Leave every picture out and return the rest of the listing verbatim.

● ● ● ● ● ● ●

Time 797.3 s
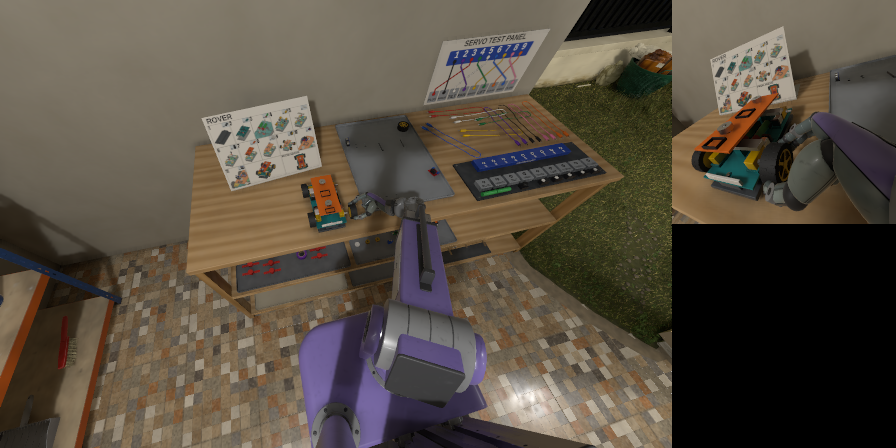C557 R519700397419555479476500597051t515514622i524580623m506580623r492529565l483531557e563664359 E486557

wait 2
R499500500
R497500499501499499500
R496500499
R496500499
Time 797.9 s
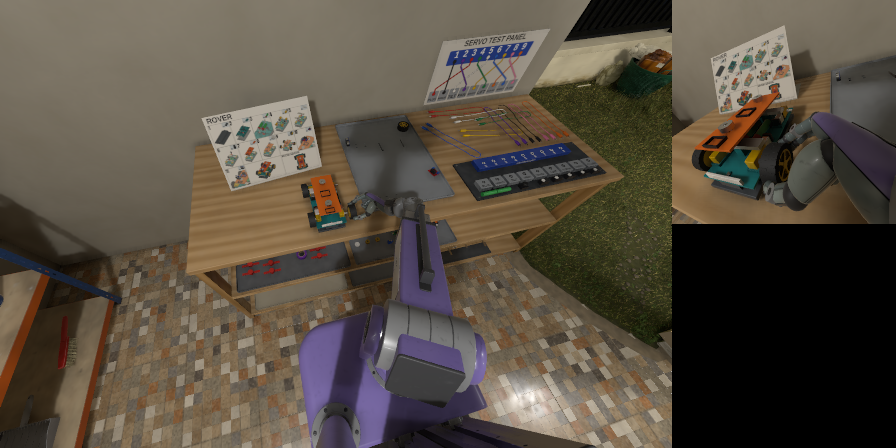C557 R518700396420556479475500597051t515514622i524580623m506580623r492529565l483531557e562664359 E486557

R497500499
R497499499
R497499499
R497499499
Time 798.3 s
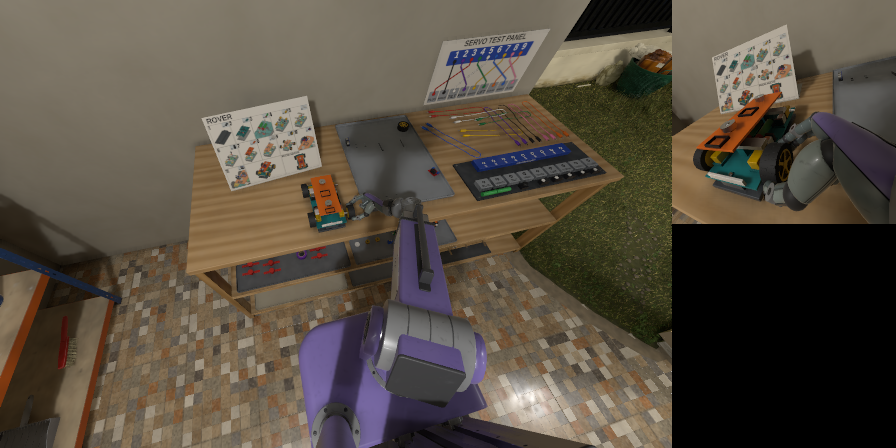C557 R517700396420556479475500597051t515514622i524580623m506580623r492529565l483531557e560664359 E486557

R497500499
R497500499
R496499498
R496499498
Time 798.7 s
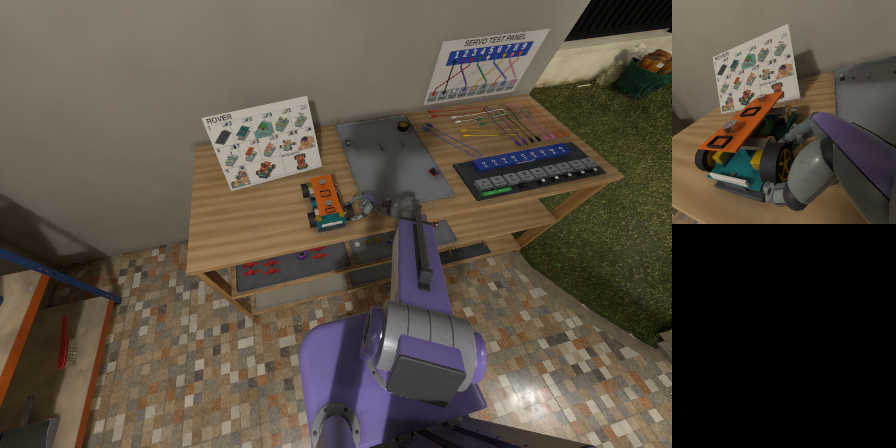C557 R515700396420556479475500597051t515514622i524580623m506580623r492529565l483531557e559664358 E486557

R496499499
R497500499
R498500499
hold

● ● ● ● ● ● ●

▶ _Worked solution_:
Time 797.3 s
C557 R519700397419555479476500597051t515514622i524580623m506580623r492529565l483531557e563664359 E486557

wait 2
R499500500
R497500499501499499500
R496500499
R496500499
Time 797.9 s
C557 R518700396420556479475500597051t515514622i524580623m506580623r492529565l483531557e562664359 E486557

R497500499
R497499499
R497499499
R497499499
Time 798.3 s
C557 R517700396420556479475500597051t515514622i524580623m506580623r492529565l483531557e560664359 E486557

R497500499
R497500499
R496499498
R496499498
Time 798.7 s
C557 R515700396420556479475500597051t515514622i524580623m506580623r492529565l483531557e559664358 E486557

R496499499
R497500499
R498500499
hold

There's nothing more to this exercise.